Crazy Nut Job

via hilker (note, this quote contributes to the commentary below and was substituted for the one hilker had):

While the President’s concern for the uninsured is no doubt sincere, his plan amounts to a magnanimous gift to the health insurance industry, despite any implications to the contrary.

For decades the insurance industry has been lobbying for mandated coverage for everyone. Imagine if the cell phone industry or the cable TV industry received such a gift from government? If government were to fine individuals simply for not buying a corporation’s product, it would be an incredible and completely unfair boon to that industry, at the expense of freedom and the free market. Yet this is what the current healthcare reform plans intend to do for the very powerful health insurance industry.

The stipulation that pre-existing conditions would have to be covered seems a small price to pay for increasing their client pool to 100% of the American people. A big red flag, however, is that they would also have immunity from lawsuits, should they fail to actually cover what they are supposedly required to cover, so these requirements on them are probably meaningless. Mandates on all citizens to be customers of theirs, however, are enforceable with fines and taxes.

The above notwithstanding, I completely disagree. The President’s plan is not a handout to the insurance industry. It is a handout to the drug industry. I think that the government bureaucracy will trump the insurance bureaucracy, especially given that the public option won’t have to pay taxes. Also, it is extremely unlikely that the final plan will do away with differences in state regulations, which the public option will freely ignore (having the public option ignore these regulations is a good thing for those enrolled in the public option and it reduces administration costs).

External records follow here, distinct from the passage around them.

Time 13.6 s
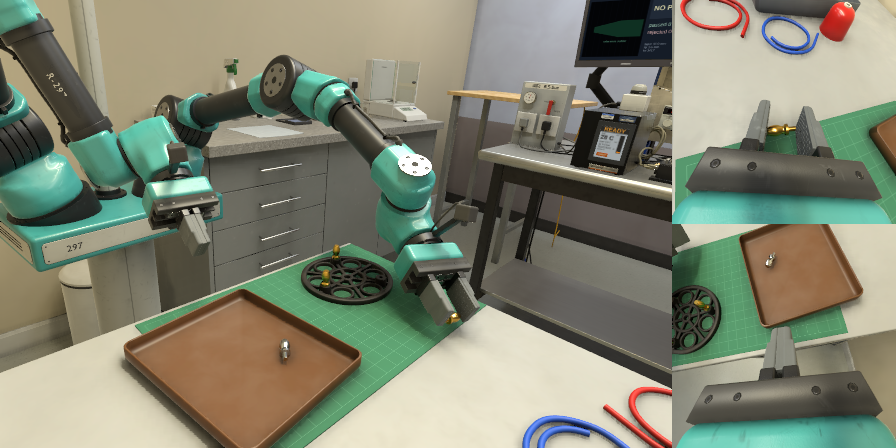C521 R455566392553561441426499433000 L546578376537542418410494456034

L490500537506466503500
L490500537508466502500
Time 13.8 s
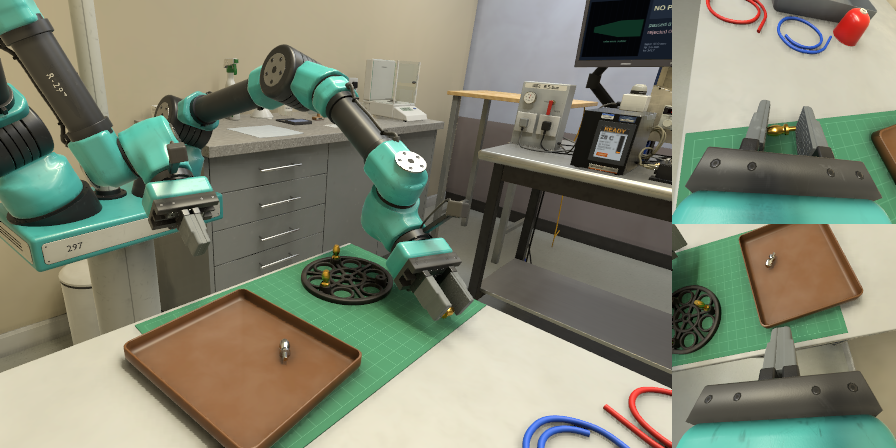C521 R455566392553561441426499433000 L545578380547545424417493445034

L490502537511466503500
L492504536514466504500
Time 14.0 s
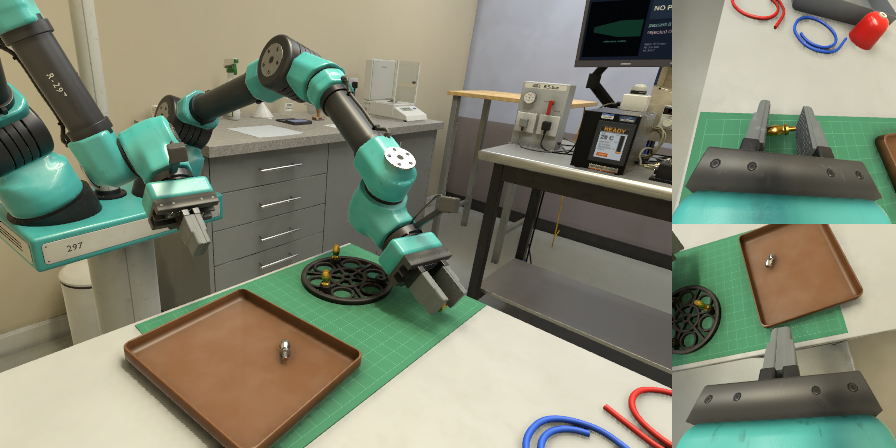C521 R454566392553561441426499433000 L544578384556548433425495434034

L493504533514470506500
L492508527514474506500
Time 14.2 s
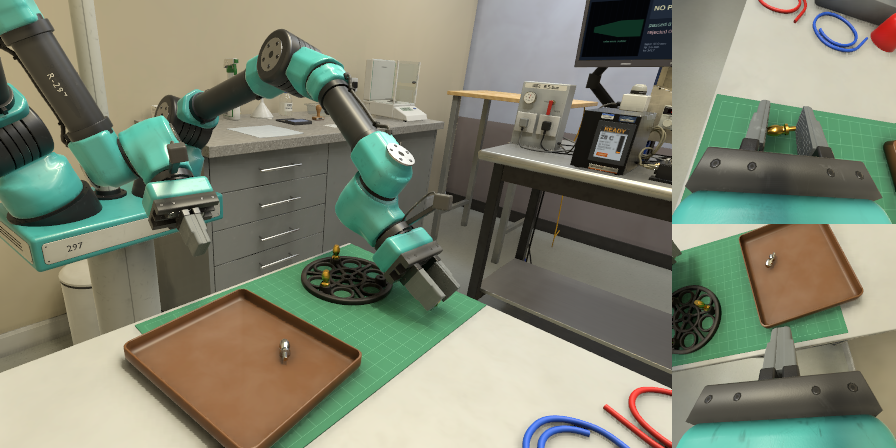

When the US Constitution was conceived, there was a general idea that the states could provide different regulations on such things and the Federal government would only be responsible for protecting against incursions on liberty. This would allow people to move to the state that had the best regulations for them, as the ultimate vote against bad policies. “If you don’t like it here, leave” was actually pretty close to the stated state-level government check. This clearly changed during the Lincoln presidency (for better or worse, though critics must acknowledge the difficulty of ensuring civil rights for blacks while maintaining the old model. I must disclose that I am such a critic, but I also must admit the political difficulties of having history unfold any other way). The fact that insurance is regulated at the state level is applauded by proponents of state rights, which includes most libertarians, but it ignores the reality that has transpired since the Lincoln presidency. There should have been more cooperation between states to allow out-of-state health insurance purchases (and, for those libertarians that support strict Constitutional/Federalist Papers interpretations, doesn’t the Constitution itself make provisions that contracts in one state are valid in another? So shouldn’t people be allowed to buy insurance from another state? [parenthetical squared: I am aware that states have laws governing contract language, and contracts in one state are not generally applicable in another state without a judicial decree, but … damn]). Current insurers are going to have an uphill battle. On the other hand, drug manufacturers maintain their ridiculous protections against the market reducing prices.

How many wrongs does it take to make a right?